TransferRoom to coś w stylu piłkarskiego Tindera. Klub X wystawia swoje ogłoszenie z oczekiwaniami i możliwościami, a piłkarze zgłaszają się do platformy i proponują swoje CV. Jeśli obie strony będą zainteresowane współpracą, to portal łączy ich ze sobą. Z TransferRoomu korzysta m.in. Lech Poznań. I Kolejorz szuka tam piłkarzy na cztery pozycje za łączną sumę trzech milionów euro.
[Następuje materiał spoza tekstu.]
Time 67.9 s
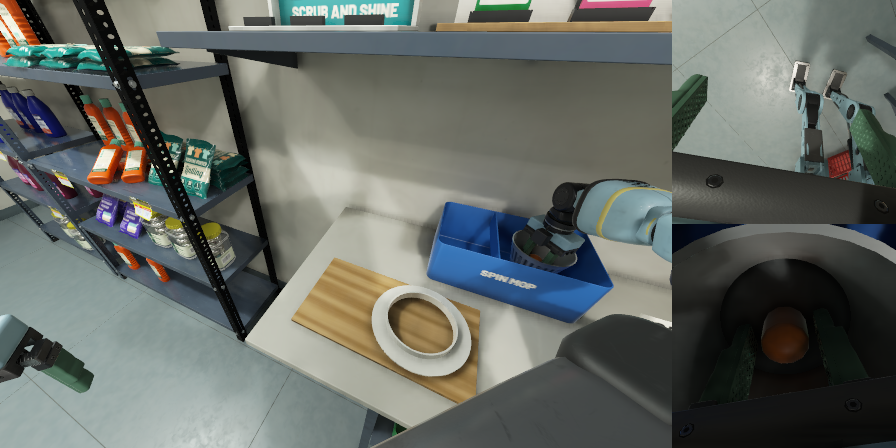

O samym TransferRoomie pisaliśmy całkiem niedawno większy tekst, więc nie będzie wyjaśniać tajników pracy tej platformy ponownie. Niemniej z tego co słyszymy – kilka polskich klubów rozpoczęło już na nim poszukiwania letnich wzmocnień.
Między innymi Lech Poznań. Piotr Rutkowski w wywiadzie dla Sportowych Faktów zadeklarował dziś, że Lech latem wyda na transfery najwięcej kasy ze wszystkich polskich klubów. I z tego co słyszymy – za deklaracją mają pójść też czyny, choć z drugiej strony – dziwna jest taka deklaracja, gdy nie zna się planów innych ekstraklasowych ekip.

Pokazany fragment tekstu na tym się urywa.